Veto a caixas com música nas praias se alastra pelo país e divide banhistas
Popularizadas por serem simples de levar e com uma potência surpreendente para o tamanho, as caixinhas de som usadas por banhistas vêm provocando uma divisão nas praias do país. Os incômodos a quem não pediu para ouvir a música do vizinho areia de levaram à sua crescente chamada. Desde 2018, pelo menos 23 cidades em dez estados vetaram o aparelho, mas os mutirões de apreensão do equipamento por guardas municipais ao longo da costa brasileira mostram que a caixinha não vai ser abandonada apenas em respeito às normas.
Também presente no Nordeste, o movimento anticaixinha ganhou força no Sudeste e no Sul. Desde o começo de 2024, por exemplo, retirar fiscaisam 38 equipamentos nas areias do Guarujá, um dos principais pontos do litoral paulista — quem é flagrado pode ser multado em mais de R$ 1 mil. Um balanço divulgado pela prefeitura na última quinta-feira registrou ainda 484 advertências.

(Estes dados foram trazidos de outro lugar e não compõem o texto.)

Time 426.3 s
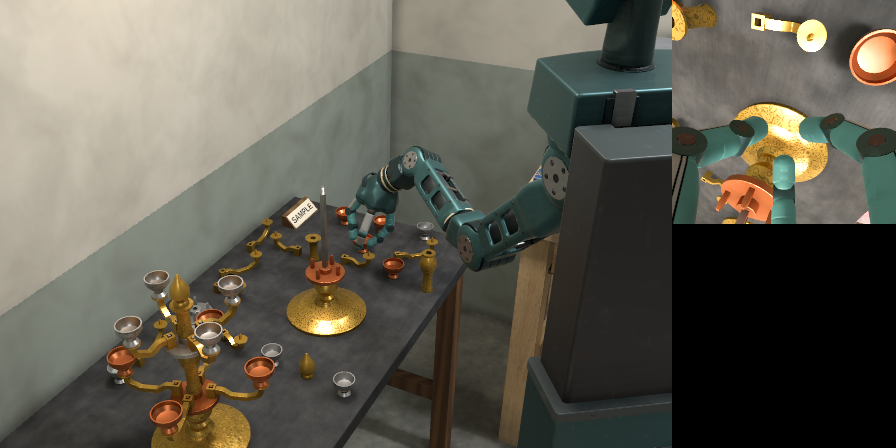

Já no litoral Sul do Espírito Santo, a Guarda Municipal de Marataízes levou 19 caixinhas de banhistas apenas na primeira semana de 2024. A capital do estado, Vitória, foi uma das primeiras cidades a proibir o uso de aparelhos no país, por meio de decreto publicado em 2018 que também veda o uso do som no modo alto-falante em veículos automotores. Entre outras cidades do Espírito Santo com proibições, está Serra, em que a tempestade é de R$ 5 mil.

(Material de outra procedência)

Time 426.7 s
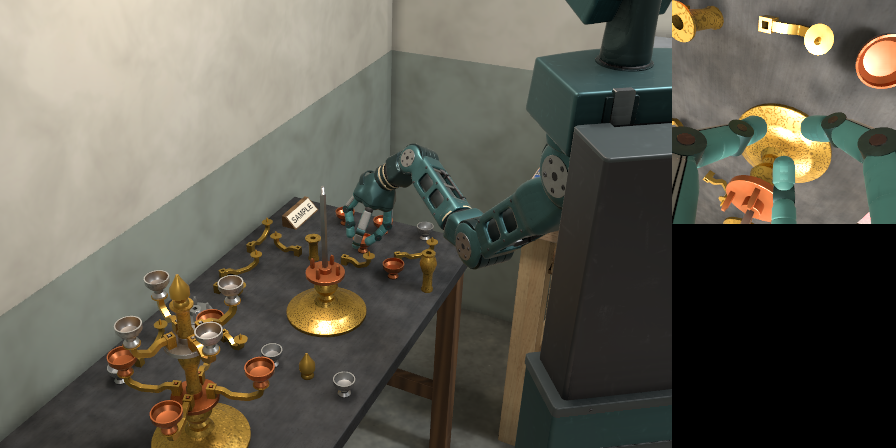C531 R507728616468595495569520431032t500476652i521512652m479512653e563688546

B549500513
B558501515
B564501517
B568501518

No Rio, onde a restrição foi iniciada em janeiro de 2022, 48 equipamentos foram coletados em todo o ano passado. Quem se recusa a desligar ou som pode ser multado em um valor entre R$ 522 e R$ 5.221.

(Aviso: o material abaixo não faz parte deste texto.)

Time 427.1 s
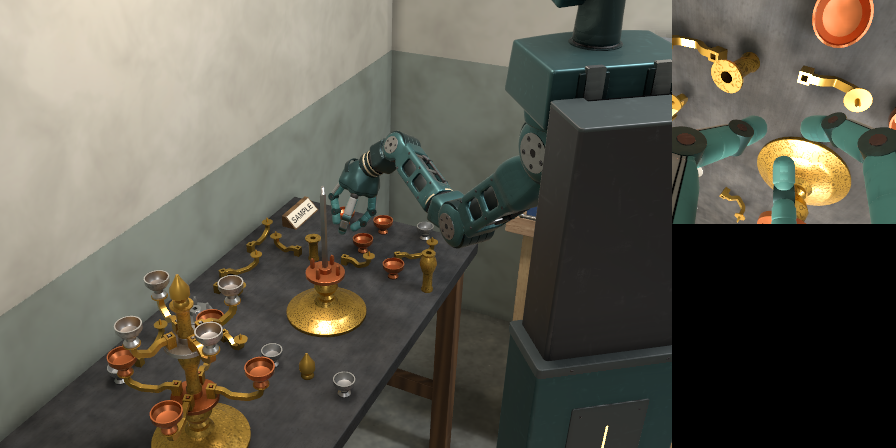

Os defensores da medida querem que ela se estenda a outras fontes de som, como quiosques. Mas aqueles que se habituaram à música na areia criticaram a restrição da restrição, mesmo admitindo que às vezes falta tino no volume.
— É ótimo ter uma música para animar. Eu acho que posso usar, sim, é só cada um se valer do bom senso. Mas esse é o problema: tem gente que abusa — afirma a publicitária Larissa Barreto, de 33 anos, que costuma ir a Búzios e Cabo Frio, onde as caixinhas são proibidas.
— Ninguém é obrigado a ouvir o que o outro quer — diz a profissional de mídia social Ana Luísa Rodrigues de Souza Antonioli, de 23 anos, que teve dor de cabeça com as caixas de som e a música dos quiosques em Canasvieiras, em Florianópolis.
Na capital catarinense, a Câmara Municipal arquivou em novembro um projeto de lei que vetava o equipamento por entender que havia uma “evidente inconstitucionalidade material” e falta de critérios bem definidos, acompanhando o parecer da Comissão de Constituição e Justiça (CCJ) da Casa.
Favorável às proibições, o professor de Engenharia Mecânica da Coppe-UFRJ Fernando Castro defende que a Restrição não deve se limitar às caixinhas:
— Tem que ser aplicado tanto a frequentadores quanto a quiosques e outros estabelecimentos na orla — afirma Castro, lembrando que a contenção da propagação do som é impossível no ambiente aberto da praia.
O contra-ataque das caixas de som vem na forma de novas formas de uso. No começo do mês, uma mulher foi criticada por cantar músicas de karaokê na praia de Florianópolis. Nos jornais locais, o subinspetor da Guarda Municipal Ricardo Pestana teve de lembrar que “não é justo ou plausível importar que todos ao seu redor escutem seu gosto musical” e recomendou fones de ouvido.
‘Sociedade mais regrada’
A polícia é vista com preocupação pelo antropólogo social Bernardo Conde, da PUC-RJ, que relaciona a falta de trilha sonora nas praias ao individualismo que diz estar mais presente entre frequentadores de maior renda. O resultado, aponta, pode ser a redução de interação social no espaço público.
— As camadas mais ricas tendem a caminhar mais para esse modelo individualista, enquanto as de menor renda, periferias e as zonas rurais ainda são muito marcadas pelas relações pessoais e pela proximidade, onde as coisas são negociadas sem o intermediário de tantas regras — afirma. — Há uma tendência de desaparecimento das caixas de som porque, à medida que a gente constrói uma sociedade mais regrada, em que os espaços vão sendo respeitados, essas ferramentas vão sumindo gradativamente.
O físico Paulo Henrique Castro, de 29 anos, que usa caixinhas nas praias da Zona Oeste do Rio “respeitando o bom senso”, lamenta:
— Se você frequenta o subúrbio, o que mais vai ver são casas e bares com som alto. Na Zona Sul não há tanto esse hábito de música e barulho. No fim das contas, é uma medida que acaba afetando basicamente só o pobre, porque toma como parâmetro o comportamento dessas classes mais altas.